9. The organic light emitting device of claim 8, wherein the emissive semi-interpenetrating polymer network is disposed on a substrate.

10. The organic light emitting device of claim 8, wherein the one or more of a polymerized organic monomer and a polymerized organic oligomer is one or more of a polymerized diacrylate, a polymerized triacrylate and a polymerized tetraacrylate.

11. The organic light emitting device of claim 8, wherein the polymerized polyfunctional cross-linking agent is one or more of a polymerized diacrylate, a polymerized triacrylate and a polymerized tetraacrylate.

12. The organic light emitting device of claim 8, wherein the water soluble polymerizable agent is a hydrophilic monomer or a hydrophilic oligomer.

13. The organic light emitting device of claim 8, wherein the emissive material is one of an emissive organic polymer, a nanocrystal and a combination of an emissive organic polymer and a nanocrystal.

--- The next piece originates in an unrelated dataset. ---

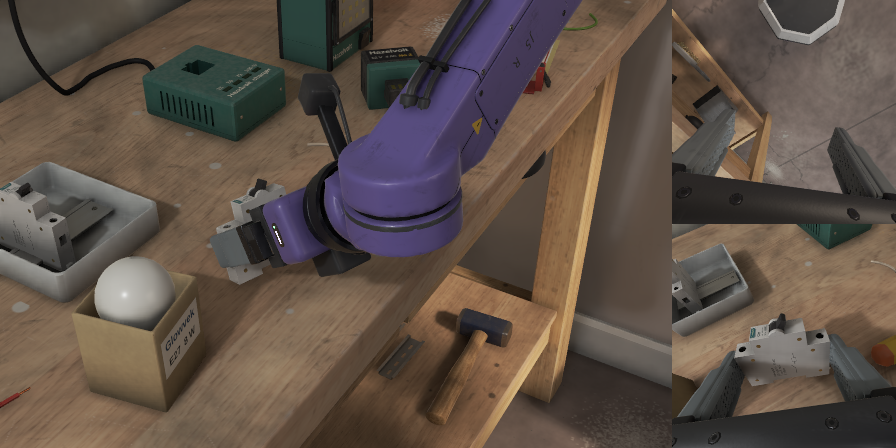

14. The organic light emitting device of claim 8, further comprising one or more of a hole injecting layer, a hole transporting layer, an electron transporting layer and an electron injecting layer disposed between the first electrode and the second electrode.

15. An emissive semi-interpenetrating polymer network comprising:

(a) a semi-interpenetrating polymer network comprising in a crosslinked state:

(i) at least two of a polymerized diacrylate, a polymerized triacrylate and a polymerized tetraacrylate, and

(ii) at least one of a polymerized acrylamide and a polymerized vinyl amide, and

(b) a polyfluorene, a polyfluorene derivative, a nanocrystal-polyfluorene hybrid, or a nanocrystal-polyfluorene derivative hybrid interlaced in the polymer network.